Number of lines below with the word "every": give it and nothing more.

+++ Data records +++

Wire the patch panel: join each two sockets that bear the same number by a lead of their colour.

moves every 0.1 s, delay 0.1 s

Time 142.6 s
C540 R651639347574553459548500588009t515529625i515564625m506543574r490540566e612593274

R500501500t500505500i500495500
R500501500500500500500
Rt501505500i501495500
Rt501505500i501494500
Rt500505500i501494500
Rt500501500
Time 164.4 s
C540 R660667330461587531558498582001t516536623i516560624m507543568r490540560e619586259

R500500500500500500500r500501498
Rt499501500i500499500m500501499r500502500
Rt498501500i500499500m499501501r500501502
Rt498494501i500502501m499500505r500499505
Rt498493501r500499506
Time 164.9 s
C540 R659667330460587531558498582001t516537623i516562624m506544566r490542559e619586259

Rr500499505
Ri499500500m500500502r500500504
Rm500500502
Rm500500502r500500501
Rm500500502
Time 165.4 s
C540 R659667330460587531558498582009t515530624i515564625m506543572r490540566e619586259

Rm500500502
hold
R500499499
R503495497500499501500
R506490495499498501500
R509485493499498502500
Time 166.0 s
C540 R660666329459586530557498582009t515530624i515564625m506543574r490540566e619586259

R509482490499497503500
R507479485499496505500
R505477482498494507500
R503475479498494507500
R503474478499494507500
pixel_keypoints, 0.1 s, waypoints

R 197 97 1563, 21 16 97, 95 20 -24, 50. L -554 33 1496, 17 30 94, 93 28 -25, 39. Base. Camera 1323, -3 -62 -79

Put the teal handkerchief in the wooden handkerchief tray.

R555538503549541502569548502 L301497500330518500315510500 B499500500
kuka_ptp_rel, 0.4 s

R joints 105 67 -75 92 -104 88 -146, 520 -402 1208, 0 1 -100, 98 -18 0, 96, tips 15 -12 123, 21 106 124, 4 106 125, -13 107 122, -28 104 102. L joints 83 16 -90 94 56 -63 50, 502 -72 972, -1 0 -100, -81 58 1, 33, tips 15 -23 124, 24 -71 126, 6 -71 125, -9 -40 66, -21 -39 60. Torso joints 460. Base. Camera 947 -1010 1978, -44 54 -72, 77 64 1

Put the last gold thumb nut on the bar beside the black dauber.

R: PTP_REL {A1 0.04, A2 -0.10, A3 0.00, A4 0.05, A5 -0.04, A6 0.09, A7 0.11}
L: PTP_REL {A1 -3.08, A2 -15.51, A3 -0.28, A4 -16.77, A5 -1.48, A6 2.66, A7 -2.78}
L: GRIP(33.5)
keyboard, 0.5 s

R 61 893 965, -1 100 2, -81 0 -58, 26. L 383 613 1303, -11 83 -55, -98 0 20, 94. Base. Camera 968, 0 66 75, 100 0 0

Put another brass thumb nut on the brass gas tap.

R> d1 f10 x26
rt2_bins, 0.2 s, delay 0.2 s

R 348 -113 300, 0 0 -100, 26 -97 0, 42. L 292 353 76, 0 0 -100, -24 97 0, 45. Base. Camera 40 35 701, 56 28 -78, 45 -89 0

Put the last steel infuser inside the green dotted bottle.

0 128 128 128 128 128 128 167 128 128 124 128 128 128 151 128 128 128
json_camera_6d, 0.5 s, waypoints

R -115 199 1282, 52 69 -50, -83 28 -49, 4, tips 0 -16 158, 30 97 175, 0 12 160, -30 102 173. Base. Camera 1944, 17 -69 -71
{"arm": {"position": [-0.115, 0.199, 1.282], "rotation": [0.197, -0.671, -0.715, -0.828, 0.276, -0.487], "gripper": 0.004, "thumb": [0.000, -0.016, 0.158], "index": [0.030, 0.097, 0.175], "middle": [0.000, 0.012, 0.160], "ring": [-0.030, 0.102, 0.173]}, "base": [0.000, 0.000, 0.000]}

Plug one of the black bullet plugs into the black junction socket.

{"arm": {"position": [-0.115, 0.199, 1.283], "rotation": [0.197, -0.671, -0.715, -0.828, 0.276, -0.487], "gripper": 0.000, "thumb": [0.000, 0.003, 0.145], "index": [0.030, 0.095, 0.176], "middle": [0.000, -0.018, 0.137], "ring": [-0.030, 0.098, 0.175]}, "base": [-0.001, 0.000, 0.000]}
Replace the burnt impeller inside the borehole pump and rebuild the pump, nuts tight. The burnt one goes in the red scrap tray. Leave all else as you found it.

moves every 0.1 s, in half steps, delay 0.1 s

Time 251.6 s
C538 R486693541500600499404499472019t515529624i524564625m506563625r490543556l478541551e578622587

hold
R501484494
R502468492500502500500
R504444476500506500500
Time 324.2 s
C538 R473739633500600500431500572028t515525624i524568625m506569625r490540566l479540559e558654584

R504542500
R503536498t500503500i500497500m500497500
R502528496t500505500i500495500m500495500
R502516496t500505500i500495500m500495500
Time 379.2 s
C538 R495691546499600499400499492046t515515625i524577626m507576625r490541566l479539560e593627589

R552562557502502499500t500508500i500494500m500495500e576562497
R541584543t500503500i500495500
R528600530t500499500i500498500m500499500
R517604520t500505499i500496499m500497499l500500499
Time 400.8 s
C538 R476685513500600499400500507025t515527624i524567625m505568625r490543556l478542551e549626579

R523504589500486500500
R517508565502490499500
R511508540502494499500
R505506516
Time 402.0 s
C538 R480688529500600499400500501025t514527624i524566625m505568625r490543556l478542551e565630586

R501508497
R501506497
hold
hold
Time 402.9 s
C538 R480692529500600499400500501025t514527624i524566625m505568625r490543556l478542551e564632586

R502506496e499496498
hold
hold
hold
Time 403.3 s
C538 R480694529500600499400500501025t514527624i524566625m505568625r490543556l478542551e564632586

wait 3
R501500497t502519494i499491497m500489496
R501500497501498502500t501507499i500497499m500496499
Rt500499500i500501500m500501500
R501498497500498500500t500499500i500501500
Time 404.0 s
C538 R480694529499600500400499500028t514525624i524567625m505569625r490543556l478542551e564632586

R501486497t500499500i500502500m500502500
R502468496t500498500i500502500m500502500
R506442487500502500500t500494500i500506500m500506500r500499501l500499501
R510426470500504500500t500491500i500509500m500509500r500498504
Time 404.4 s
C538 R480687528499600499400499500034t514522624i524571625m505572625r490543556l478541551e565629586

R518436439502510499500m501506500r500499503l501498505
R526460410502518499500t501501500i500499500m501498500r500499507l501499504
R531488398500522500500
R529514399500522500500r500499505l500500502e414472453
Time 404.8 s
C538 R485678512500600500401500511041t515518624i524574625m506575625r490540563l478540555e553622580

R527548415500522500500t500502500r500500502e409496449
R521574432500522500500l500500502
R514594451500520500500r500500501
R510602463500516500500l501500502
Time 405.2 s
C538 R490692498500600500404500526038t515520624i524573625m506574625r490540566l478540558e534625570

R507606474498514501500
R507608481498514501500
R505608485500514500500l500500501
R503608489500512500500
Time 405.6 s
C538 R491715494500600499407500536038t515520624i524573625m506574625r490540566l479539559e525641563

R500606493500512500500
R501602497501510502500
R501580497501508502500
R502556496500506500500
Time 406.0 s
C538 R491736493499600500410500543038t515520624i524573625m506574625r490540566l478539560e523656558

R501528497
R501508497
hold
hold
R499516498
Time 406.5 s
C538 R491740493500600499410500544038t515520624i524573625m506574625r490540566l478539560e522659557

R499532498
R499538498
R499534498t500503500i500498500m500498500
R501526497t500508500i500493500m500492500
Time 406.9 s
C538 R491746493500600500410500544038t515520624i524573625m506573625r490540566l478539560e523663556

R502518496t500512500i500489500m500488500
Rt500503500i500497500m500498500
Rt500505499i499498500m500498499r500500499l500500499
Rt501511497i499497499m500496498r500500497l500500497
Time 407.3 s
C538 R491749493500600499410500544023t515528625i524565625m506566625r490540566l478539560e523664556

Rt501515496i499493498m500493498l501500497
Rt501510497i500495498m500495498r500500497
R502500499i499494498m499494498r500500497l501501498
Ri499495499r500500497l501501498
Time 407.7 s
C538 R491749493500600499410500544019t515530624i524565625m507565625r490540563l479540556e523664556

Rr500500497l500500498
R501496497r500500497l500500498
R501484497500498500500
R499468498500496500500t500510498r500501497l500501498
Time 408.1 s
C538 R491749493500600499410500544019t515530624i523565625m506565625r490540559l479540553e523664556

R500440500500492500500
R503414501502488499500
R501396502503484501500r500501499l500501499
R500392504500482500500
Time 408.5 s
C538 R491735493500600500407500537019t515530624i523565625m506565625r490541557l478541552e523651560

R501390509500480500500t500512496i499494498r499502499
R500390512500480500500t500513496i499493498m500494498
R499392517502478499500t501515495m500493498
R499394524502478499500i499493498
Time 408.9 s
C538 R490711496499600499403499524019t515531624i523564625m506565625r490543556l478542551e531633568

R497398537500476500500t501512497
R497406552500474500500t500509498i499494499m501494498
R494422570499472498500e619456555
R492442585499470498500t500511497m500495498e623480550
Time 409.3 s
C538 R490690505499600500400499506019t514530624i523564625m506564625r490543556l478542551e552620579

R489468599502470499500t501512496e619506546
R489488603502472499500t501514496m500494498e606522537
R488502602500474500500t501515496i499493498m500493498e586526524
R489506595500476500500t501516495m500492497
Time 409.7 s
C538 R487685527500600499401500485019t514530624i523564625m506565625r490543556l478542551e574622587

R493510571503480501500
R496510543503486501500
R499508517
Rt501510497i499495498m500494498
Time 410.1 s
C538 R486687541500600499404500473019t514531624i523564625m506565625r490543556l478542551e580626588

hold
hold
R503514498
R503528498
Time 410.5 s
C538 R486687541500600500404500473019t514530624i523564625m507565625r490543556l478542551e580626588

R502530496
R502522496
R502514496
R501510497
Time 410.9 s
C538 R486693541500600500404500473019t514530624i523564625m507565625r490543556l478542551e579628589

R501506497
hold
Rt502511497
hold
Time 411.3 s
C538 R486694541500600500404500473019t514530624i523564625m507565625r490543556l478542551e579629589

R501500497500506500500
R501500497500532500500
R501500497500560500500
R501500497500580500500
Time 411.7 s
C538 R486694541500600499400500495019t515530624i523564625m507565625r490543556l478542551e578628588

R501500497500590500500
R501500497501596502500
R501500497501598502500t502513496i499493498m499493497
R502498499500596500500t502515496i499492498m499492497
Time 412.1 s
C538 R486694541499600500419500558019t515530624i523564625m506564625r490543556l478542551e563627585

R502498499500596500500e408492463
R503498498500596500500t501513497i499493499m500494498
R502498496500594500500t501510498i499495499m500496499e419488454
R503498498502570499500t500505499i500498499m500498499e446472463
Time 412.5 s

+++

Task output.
2